"The whole spiritual journey might be summed up as humble hope." Thomas Keating

Sunday, January 9, 2011

Connected

Recently I've been going through one of my bouts of feeling pretty ineffective - basically useless.  Unemployment can do that to you, especially when you don't have your spiritual ducks in row.
Now, I know the standard response to such a feeling is "get off the pity pot" or "get your ass to a meeting" or something like that.  That advice can be useful, but it also helps (me, at least) to try to look objectively at the situation and see just how much of the problem is purely in my head.  (I almost wrote "is real as opposed to in my head" but, as any alkie knows, a problem in your head can be a very, very real problem.)  After looking over the situation I may come up with a way to work on it or I may decide it isn't that much of a problem after all.

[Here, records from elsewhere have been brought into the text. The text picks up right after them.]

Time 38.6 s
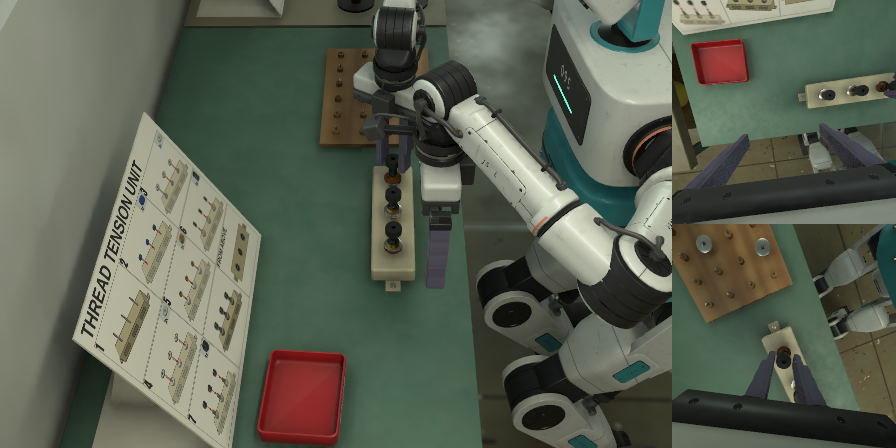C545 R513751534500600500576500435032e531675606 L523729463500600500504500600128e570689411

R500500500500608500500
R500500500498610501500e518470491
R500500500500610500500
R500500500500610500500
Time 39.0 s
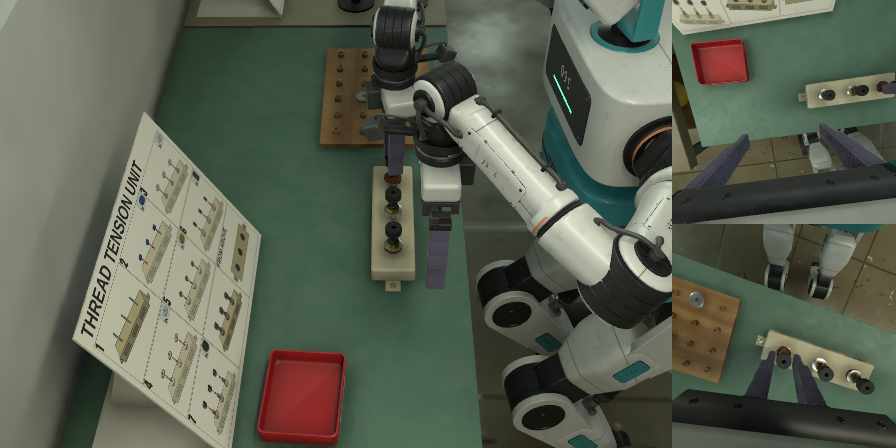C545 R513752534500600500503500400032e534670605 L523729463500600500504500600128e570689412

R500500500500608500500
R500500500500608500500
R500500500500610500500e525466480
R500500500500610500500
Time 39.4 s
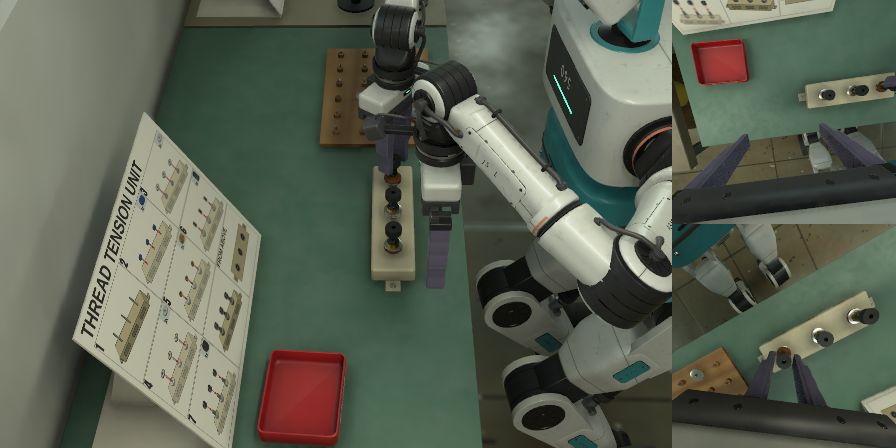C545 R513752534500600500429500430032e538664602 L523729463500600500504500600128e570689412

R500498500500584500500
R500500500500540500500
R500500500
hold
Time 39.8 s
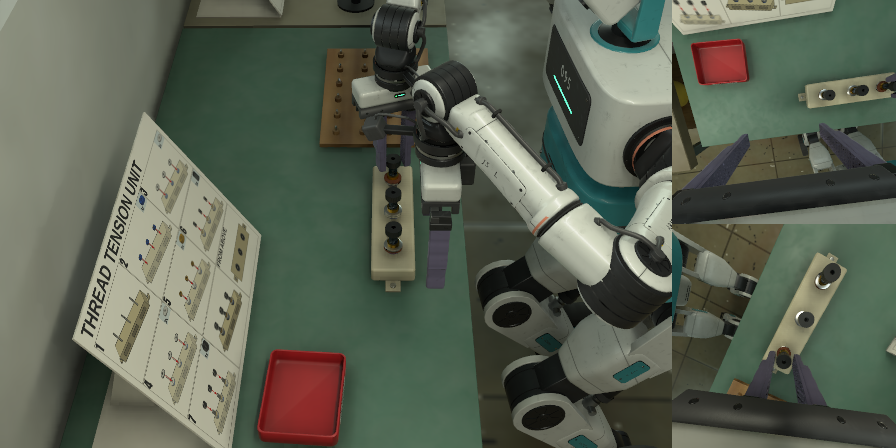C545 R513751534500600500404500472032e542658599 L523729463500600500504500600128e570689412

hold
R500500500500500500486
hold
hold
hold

Now, my feeling ineffective turns out to be a mixed bag.  I am unemployed, so one of my primary ways of contributing to the world is cut off.  However, on looking over the situation, I see that I undervalue some of my other ways of making a contribution to humanity (like this blog, for example).

Last month I attended an eye-opening lecture by Nicholas Christakis who, along with James H. Fowler, has written Connected,  The Surprising Power of Social Networks and How They Shape Our Lives --How Your Friends' Friends Affect Everything You Feel, Think, and Do.  Christakis and Fowler have shown how we are shaped by our social networks (of all kinds, including the online ones that get so much attention).  We tend to put on weight if our friends put on weight or even if our friends' friends, whom we may have never met, put on weight.  The same goes for smoking or, of course, for getting sober.  Our social network is much more effective at changing our moods or attitudes than material circumstances.  An increase of $10,000 of income per year yields only a 2% increased chance for happiness, while having a happy friend gives a 15% chance and a happy person you may have never met, but to whom you are indirectly tied gives a 6-10% chance of greater happiness.

You can see where I am going here.  This relates directly to my interpretation of Fr. Ed Dowling's concept of a Glad Gethsemane.  It also relates to how we are doing 12th Step work just by attending meetings.  And it has a lot to do with why I do this blog.

This all reminds me of my favorite quote from Robert F. Kennedy:
Each time a man stands up for an ideal, or acts to improve the lot of others, or strikes out against injustice, he sends forth a tiny ripple of hope... and crossing each other from a million different centers of energy and daring those ripples build a current that can sweep down the mightiest walls of oppression and resistance.